Re: [Libav-user] Syncing a seperate audio and video stream

Ludwig Ertl Wed, 21 Mar 2012 09:45:41 -0700

Hi,

Thanks for your reply!


Nicolas George wrote:
> Le primidi 1er germinal, an CCXX, Ludwig Ertl a écrit :
>> I want to use ffmpeg to decode Audio and video streams by a
>> Trendnet TV-IP512P IP Camera in order to feed it to ffserver for
>> streaming. I found a document on the Internet which is describing
...
>> variable or some ugly hack like that), I don't have a clue how to
>> sync them. I suspect that it may have something to do with PTS and
>> DTS timestamps, but I don't know how they are used for audio and
>> video sync in seperate streams.
> The PTS of a frame is the timestamp at which this frame
> should start to be
> played or displayed. That is exactly what you need to sync
> audio and video.
I don't know, however, how they are related to each other in seperate
streams that need to sync.
To be able to test different PTS-Configurations, I updated my sources
(see attachment) so that the algorithm can be switched via the TIMER
#define
I had the idea that I possibly could compensate the PTS offsets by saving
the first Timestamp (for testing just in seconds) when initially reading
the stream and then use it as a starting offset for the sequence number
(of course multiplying it with the sample rate) so that I get this as a
starting time for the stream.
This can be tested by setting the USE_TIMESTAMP #define in the attached
code. My idea was that as there now is a different starting offset in PTS,
the streams would sync, but this doesn't seem to work either.
I provided a sample so that you can do some testing regarding sync
algorithm, if you want (just captured video and audio via wget):
http://www.csp.at/ACS/ACVS.cgi
http://www.csp.at/ACS/ACAS.cgi

Using TIMER_SRT for Audio Decoder and TIMER_SEQ for Video decoder works
fine, I can adjust the offset manually with the -ss parameter if the stream
is directly from the camera (ffmpeg just drops a few video frames in the
beginning), but that's not the goal as I want them to sync automatically.
The provided samples are useful for testing the USE_TIMESTAMP #define:

./ffmpeg -i ACVS.cgi -i ACAS.cgi -v 4 test.mpg

[acsv @ 0x8de5a20] Estimating duration from bitrate, this may be inaccurate
Seems stream 0 codec frame rate differs from container frame rate: 30000.00
(30000/1) -> 30.00 (30/1)
Input #0, acsv, from 'ACVS.cgi':
  Duration: N/A, start: 1201105593.033333, bitrate: N/A
    Stream #0.0: Video: mpeg4, yuv420p, 640x480 [PAR 1:1 DAR 4:3], 30 fps,
30 tbr, 30 tbn, 30k tbc
[acs @ 0x8e43120] Estimating duration from bitrate, this may be inaccurate
Input #1, acs, from 'ACAS.cgi':
  Duration: 00:00:15.16, start: 1201105595.000000, bitrate: 128 kb/s
    Stream #1.0: Audio: pcm_s16le, 8000 Hz, 1 channels, s16, 128 kb/s

As you can see, start has different values now, but this doesn't seem to
have any effect on the synchronisation of both streams either.
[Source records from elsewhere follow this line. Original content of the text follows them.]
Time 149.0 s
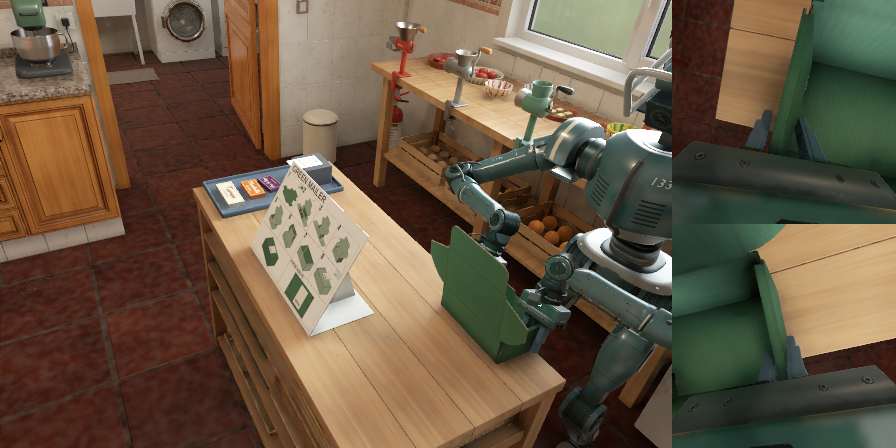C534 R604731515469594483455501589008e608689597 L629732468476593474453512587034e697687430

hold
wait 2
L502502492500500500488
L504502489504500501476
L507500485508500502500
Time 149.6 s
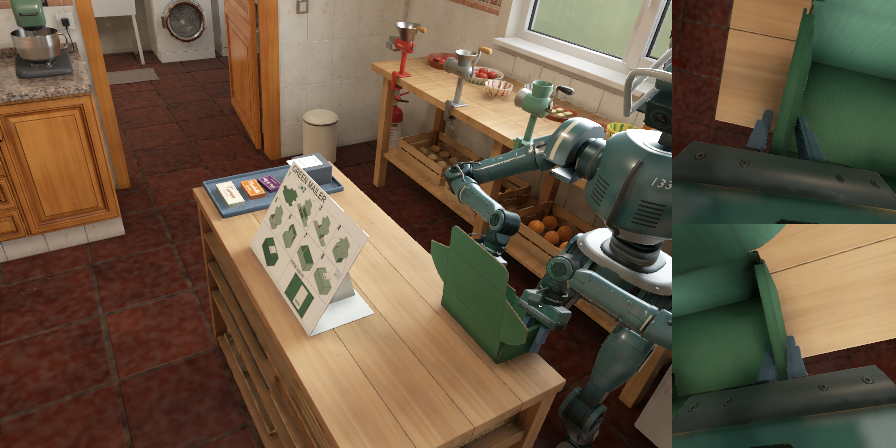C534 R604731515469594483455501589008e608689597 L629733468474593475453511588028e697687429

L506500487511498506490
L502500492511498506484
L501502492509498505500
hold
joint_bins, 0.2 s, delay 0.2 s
> In libavdevice, a lot of demuxers (ALSA, V4L on certain kernels, JACK)
> already return a Unix timestamps at microsecond precision, so
> this is a good
> choice. Also, the other possibilities you tried all return a
> redundant information.
I know, that's where I have the timestamps-Code mentioned below from.
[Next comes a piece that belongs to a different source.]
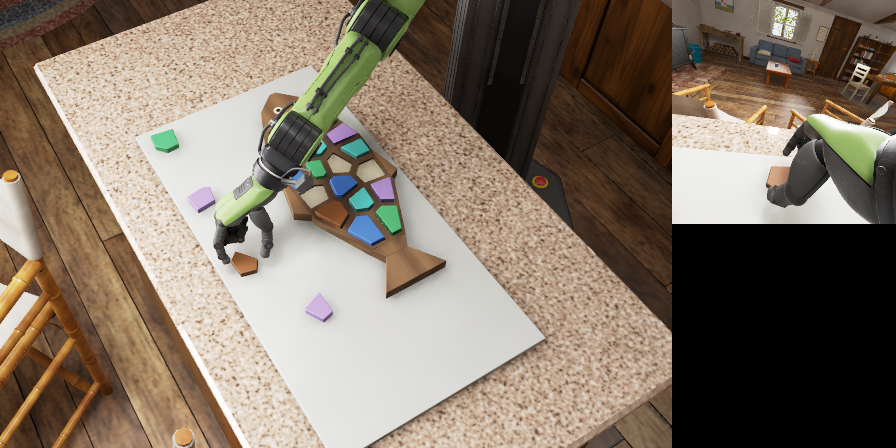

> With the ffmpeg command-line tool, sync issues of that kind
> can be solved
> with the -async option, but I do not find it very elegant. In
> custom code,
> or possibly in a future version of ffmpeg, other algorithms could be
> considered.
I already played with -async, but it didn't have any effect for me.

>
>> What I have already tried was using the clock as PTS for both audio
>> and video:
>>
>> av_set_pts_info(st, 64, 1, 1000000);  /* 64 bits pts in us */
>> pkt->pts = ac->hdr.ulTimeSec * 1000000LL + ac->hdr.ulTimeUSec;
>
> That looks right (except the camelCase), and the best option.
>
>> But this just resulted in a totally garbled video stream.
>
> This is rather strange. Can you show your command line and
> console output in
> that case, and describe what kind of "garbled" you get?
I set the TIMER #define to TIMER_TIM in order to use this method.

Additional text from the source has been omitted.